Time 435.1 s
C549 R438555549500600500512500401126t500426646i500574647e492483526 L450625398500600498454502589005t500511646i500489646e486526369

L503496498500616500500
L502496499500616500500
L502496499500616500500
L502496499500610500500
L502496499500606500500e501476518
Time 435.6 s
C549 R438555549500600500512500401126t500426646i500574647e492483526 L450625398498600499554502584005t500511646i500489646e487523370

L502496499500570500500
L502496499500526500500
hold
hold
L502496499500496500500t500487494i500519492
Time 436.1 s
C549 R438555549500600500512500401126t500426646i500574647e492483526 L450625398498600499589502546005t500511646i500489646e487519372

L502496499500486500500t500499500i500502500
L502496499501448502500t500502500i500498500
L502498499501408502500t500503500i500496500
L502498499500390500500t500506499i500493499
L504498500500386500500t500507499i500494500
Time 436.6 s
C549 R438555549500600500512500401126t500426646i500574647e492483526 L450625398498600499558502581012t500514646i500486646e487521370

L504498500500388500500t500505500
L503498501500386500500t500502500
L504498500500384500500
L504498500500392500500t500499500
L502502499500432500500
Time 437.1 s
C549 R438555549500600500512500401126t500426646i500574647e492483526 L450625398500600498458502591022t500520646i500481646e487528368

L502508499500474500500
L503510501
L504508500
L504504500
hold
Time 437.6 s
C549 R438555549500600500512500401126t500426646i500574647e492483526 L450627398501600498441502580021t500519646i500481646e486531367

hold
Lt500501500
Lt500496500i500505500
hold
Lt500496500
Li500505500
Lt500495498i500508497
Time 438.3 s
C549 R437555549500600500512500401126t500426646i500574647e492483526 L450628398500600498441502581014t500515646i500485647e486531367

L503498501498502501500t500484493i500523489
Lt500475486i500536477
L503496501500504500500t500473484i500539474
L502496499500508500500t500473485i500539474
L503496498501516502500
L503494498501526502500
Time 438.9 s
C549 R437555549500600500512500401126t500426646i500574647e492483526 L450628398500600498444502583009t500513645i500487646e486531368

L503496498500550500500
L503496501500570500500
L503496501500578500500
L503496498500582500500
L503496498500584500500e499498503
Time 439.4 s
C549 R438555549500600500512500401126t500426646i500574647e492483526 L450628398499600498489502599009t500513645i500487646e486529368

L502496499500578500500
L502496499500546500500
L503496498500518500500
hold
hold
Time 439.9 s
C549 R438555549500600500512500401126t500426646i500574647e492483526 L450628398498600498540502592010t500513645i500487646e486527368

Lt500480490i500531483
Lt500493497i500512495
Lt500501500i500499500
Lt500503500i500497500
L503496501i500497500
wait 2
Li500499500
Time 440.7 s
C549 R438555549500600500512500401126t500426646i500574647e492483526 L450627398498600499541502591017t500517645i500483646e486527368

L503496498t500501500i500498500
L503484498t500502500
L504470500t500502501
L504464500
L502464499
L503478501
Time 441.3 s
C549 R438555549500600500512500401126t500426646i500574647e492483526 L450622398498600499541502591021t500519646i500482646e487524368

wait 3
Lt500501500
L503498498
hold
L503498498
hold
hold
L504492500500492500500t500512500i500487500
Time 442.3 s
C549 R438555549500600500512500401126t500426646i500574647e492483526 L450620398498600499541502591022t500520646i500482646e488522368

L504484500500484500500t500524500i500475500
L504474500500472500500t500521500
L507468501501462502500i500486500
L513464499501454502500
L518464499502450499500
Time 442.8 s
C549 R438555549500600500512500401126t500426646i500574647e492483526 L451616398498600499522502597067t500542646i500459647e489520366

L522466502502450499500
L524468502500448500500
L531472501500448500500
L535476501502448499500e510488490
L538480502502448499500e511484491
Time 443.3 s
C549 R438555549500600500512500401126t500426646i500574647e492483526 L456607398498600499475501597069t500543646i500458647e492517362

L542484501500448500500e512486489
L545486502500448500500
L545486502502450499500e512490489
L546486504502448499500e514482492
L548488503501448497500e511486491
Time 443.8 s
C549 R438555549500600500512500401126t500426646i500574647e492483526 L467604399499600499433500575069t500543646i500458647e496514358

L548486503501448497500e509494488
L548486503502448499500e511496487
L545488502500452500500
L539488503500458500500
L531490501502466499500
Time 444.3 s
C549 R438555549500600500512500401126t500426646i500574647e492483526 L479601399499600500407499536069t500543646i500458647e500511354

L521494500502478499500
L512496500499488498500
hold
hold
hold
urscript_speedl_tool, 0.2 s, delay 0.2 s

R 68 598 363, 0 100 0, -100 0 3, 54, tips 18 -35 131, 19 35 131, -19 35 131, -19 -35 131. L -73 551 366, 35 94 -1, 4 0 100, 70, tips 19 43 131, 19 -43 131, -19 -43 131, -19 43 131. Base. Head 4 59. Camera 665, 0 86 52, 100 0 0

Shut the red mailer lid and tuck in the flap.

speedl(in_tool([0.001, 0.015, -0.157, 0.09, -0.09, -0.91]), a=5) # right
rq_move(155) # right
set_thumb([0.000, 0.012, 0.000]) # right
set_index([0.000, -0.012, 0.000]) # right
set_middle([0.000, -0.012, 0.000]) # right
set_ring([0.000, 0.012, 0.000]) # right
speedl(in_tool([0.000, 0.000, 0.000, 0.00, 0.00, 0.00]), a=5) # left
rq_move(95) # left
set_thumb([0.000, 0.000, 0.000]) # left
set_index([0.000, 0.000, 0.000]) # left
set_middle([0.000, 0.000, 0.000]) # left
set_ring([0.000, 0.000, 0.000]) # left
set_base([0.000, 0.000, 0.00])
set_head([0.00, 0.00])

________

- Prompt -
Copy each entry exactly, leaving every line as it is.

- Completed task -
Time 435.1 s
C549 R438555549500600500512500401126t500426646i500574647e492483526 L450625398500600498454502589005t500511646i500489646e486526369

L503496498500616500500
L502496499500616500500
L502496499500616500500
L502496499500610500500
L502496499500606500500e501476518
Time 435.6 s
C549 R438555549500600500512500401126t500426646i500574647e492483526 L450625398498600499554502584005t500511646i500489646e487523370

L502496499500570500500
L502496499500526500500
hold
hold
L502496499500496500500t500487494i500519492
Time 436.1 s
C549 R438555549500600500512500401126t500426646i500574647e492483526 L450625398498600499589502546005t500511646i500489646e487519372

L502496499500486500500t500499500i500502500
L502496499501448502500t500502500i500498500
L502498499501408502500t500503500i500496500
L502498499500390500500t500506499i500493499
L504498500500386500500t500507499i500494500
Time 436.6 s
C549 R438555549500600500512500401126t500426646i500574647e492483526 L450625398498600499558502581012t500514646i500486646e487521370

L504498500500388500500t500505500
L503498501500386500500t500502500
L504498500500384500500
L504498500500392500500t500499500
L502502499500432500500
Time 437.1 s
C549 R438555549500600500512500401126t500426646i500574647e492483526 L450625398500600498458502591022t500520646i500481646e487528368

L502508499500474500500
L503510501
L504508500
L504504500
hold
Time 437.6 s
C549 R438555549500600500512500401126t500426646i500574647e492483526 L450627398501600498441502580021t500519646i500481646e486531367

hold
Lt500501500
Lt500496500i500505500
hold
Lt500496500
Li500505500
Lt500495498i500508497
Time 438.3 s
C549 R437555549500600500512500401126t500426646i500574647e492483526 L450628398500600498441502581014t500515646i500485647e486531367

L503498501498502501500t500484493i500523489
Lt500475486i500536477
L503496501500504500500t500473484i500539474
L502496499500508500500t500473485i500539474
L503496498501516502500
L503494498501526502500
Time 438.9 s
C549 R437555549500600500512500401126t500426646i500574647e492483526 L450628398500600498444502583009t500513645i500487646e486531368

L503496498500550500500
L503496501500570500500
L503496501500578500500
L503496498500582500500
L503496498500584500500e499498503
Time 439.4 s
C549 R438555549500600500512500401126t500426646i500574647e492483526 L450628398499600498489502599009t500513645i500487646e486529368

L502496499500578500500
L502496499500546500500
L503496498500518500500
hold
hold
Time 439.9 s
C549 R438555549500600500512500401126t500426646i500574647e492483526 L450628398498600498540502592010t500513645i500487646e486527368

Lt500480490i500531483
Lt500493497i500512495
Lt500501500i500499500
Lt500503500i500497500
L503496501i500497500
wait 2
Li500499500
Time 440.7 s
C549 R438555549500600500512500401126t500426646i500574647e492483526 L450627398498600499541502591017t500517645i500483646e486527368

L503496498t500501500i500498500
L503484498t500502500
L504470500t500502501
L504464500
L502464499
L503478501
Time 441.3 s
C549 R438555549500600500512500401126t500426646i500574647e492483526 L450622398498600499541502591021t500519646i500482646e487524368

wait 3
Lt500501500
L503498498
hold
L503498498
hold
hold
L504492500500492500500t500512500i500487500
Time 442.3 s
C549 R438555549500600500512500401126t500426646i500574647e492483526 L450620398498600499541502591022t500520646i500482646e488522368

L504484500500484500500t500524500i500475500
L504474500500472500500t500521500
L507468501501462502500i500486500
L513464499501454502500
L518464499502450499500
Time 442.8 s
C549 R438555549500600500512500401126t500426646i500574647e492483526 L451616398498600499522502597067t500542646i500459647e489520366

L522466502502450499500
L524468502500448500500
L531472501500448500500
L535476501502448499500e510488490
L538480502502448499500e511484491
Time 443.3 s
C549 R438555549500600500512500401126t500426646i500574647e492483526 L456607398498600499475501597069t500543646i500458647e492517362

L542484501500448500500e512486489
L545486502500448500500
L545486502502450499500e512490489
L546486504502448499500e514482492
L548488503501448497500e511486491
Time 443.8 s
C549 R438555549500600500512500401126t500426646i500574647e492483526 L467604399499600499433500575069t500543646i500458647e496514358

L548486503501448497500e509494488
L548486503502448499500e511496487
L545488502500452500500
L539488503500458500500
L531490501502466499500
Time 444.3 s
C549 R438555549500600500512500401126t500426646i500574647e492483526 L479601399499600500407499536069t500543646i500458647e500511354

L521494500502478499500
L512496500499488498500
hold
hold
hold
urscript_speedl_tool, 0.2 s, delay 0.2 s

R 68 598 363, 0 100 0, -100 0 3, 54, tips 18 -35 131, 19 35 131, -19 35 131, -19 -35 131. L -73 551 366, 35 94 -1, 4 0 100, 70, tips 19 43 131, 19 -43 131, -19 -43 131, -19 43 131. Base. Head 4 59. Camera 665, 0 86 52, 100 0 0

Shut the red mailer lid and tuck in the flap.

speedl(in_tool([0.001, 0.015, -0.157, 0.09, -0.09, -0.91]), a=5) # right
rq_move(155) # right
set_thumb([0.000, 0.012, 0.000]) # right
set_index([0.000, -0.012, 0.000]) # right
set_middle([0.000, -0.012, 0.000]) # right
set_ring([0.000, 0.012, 0.000]) # right
speedl(in_tool([0.000, 0.000, 0.000, 0.00, 0.00, 0.00]), a=5) # left
rq_move(95) # left
set_thumb([0.000, 0.000, 0.000]) # left
set_index([0.000, 0.000, 0.000]) # left
set_middle([0.000, 0.000, 0.000]) # left
set_ring([0.000, 0.000, 0.000]) # left
set_base([0.000, 0.000, 0.00])
set_head([0.00, 0.00])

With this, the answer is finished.